Нос зачесался снова. Как раздражает несоизмеримость двух этих масштабов — рядом чуть ли не весь мир, а тут приходится
Над его головой заговорил Эдвин. Или не Эдвин и не заговорил. Это была музыка. Песня. Одна-единственная нота, золотая, лучистая, недоступная ни одному певцу. Конечно, обыкновенному человеку не хватило бы дыхания тянуть эту ноту, которая разрасталась так же, как прежде перед Симом разрасталась его собственная ладонь, ширилась, становилась — или уже была — драгоценной: шаг за шагом вне пределов постижения, оборачиваясь болью и тем, что превыше боли, вбирая в себя страдание и удовольствие и разрушая их, существуя и рождаясь. Ненадолго она застыла с обещанием чего-то большего. И это нечто пришло, побыло и пропало. Это было слово: в начале, отмечая новый этап, взрывная и полная жизни согласная, из нее растет золотое царство — гласная, длящаяся вечно; и в конце полугласная — нет, не в конце, ибо конца нет, не может быть; только перенастройка, чтобы духовное слово смогло снова скрыться, неохотно, медленно-медленно исчезая из виду, как уходит влюбленный с невыразимым обещанием всегда любить и возвращаться по первому зову.
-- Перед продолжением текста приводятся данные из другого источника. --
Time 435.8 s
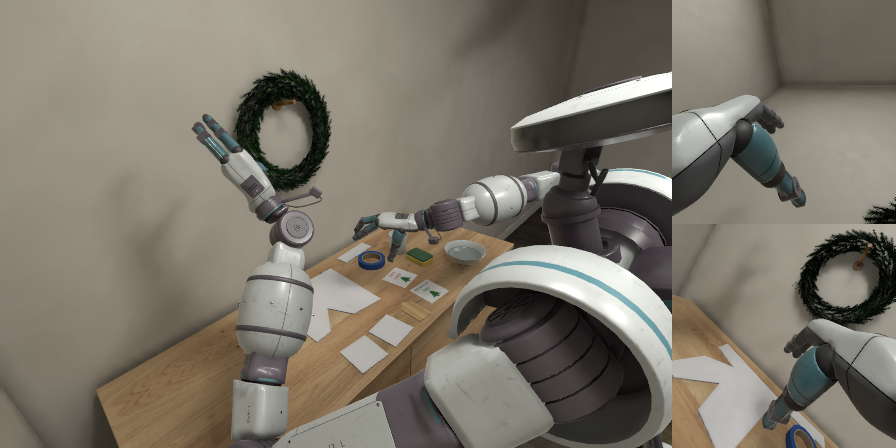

Когда человек в черном отпустил ладонь Сима, все руки снова стали просто руками. Сим увидел это: подняв лицо от столешницы, он поднес к нему обе руки; вот она, правая ладонь, чуть-чуть вспотевшая, но ни в коем случае не грязная, просто ладонь, как любая другая. Он выпрямился и увидел, что Эдвин вытирает лицо бумажной салфеткой. Единым движением они повернулись к Виндрову. Тот сидел, положив открытые ладони на стол и склонив голову, упираясь подбородком в грудь. Его лицо скрывали поля черной шляпы.
Из-под полей выкатилась капля прозрачной влаги и упала на стол. Мэтти поднял голову, но Сим не мог прочесть выражения на изуродованной стороне его лица.
Эдвин воскликнул:
— Спасибо! Тысячу раз спасибо! Да благословит вас Господь!
Мэтти пристально посмотрел на Эдвина, затем на Сима, который увидел, что на загорелой стороне его лица кое-что написано. Изнеможение. Виндров встал, в молчании направился к лестнице и начал спускаться. Эдвин вскочил на ноги.
— Виндгров! Когда..? Послушайте…
Он устремился вниз по ступенькам. Сим слышал его быструю речь, неразборчиво доносящуюся со двора:
— Когда мы встретимся в следующий раз?
— …Вы уверены? Здесь?
— …Вы приведете Педигри?
— …Послушайте, вам, э-э… не надо ли денег?
Вскоре послышался лязг засова на двери, выходящей к каналу. Эдвин поднялся по лестнице.
Сим неохотно встал, оглядывая картинки и пятна, где раньше висели другие картинки, куклу и комодик с висящим на нем чертиком. Они с Эдвином вышли бок о бок, учтиво пропуская друг друга на лестницу, и так же бок о бок прошагали по садовой тропинке, на крыльцо, через холл — машинка в кабинете Стэнхоупа стучала по-прежнему — и на улицу. Тут Эдвин остановился, и они повернулись лицом друг к другу.
Эдвин сказал с проникновенной интонацией:
— Какая удивительная слаженность!
— У кого?
— У тебя и у него — в оккультном смысле.
— У меня… и у него?
— Удивительная слаженность! О, как я был прав!
— О чем ты говоришь?
— Когда ты вошел в транс — я видел отражение духовной борьбы на твоем лице. А потом ты отключился, прямо там, передо мной!
— Все было не так!
— Сим! Сим! Вы вдвоем играли на мне, как на инструменте!
— Послушай, Эдвин…
— Ты же знаешь, Сим, случилось нечто! Не скромничай, это ложная скромность…
— Конечно, нечто случилось, но…
— Мы пробили барьер, вышли за преграду. Разве нет? Сим собрался было пылко возражать, затем начал припоминать… Без сомнения, случилось нечто, и вполне вероятно, что для этого были нужны все трое.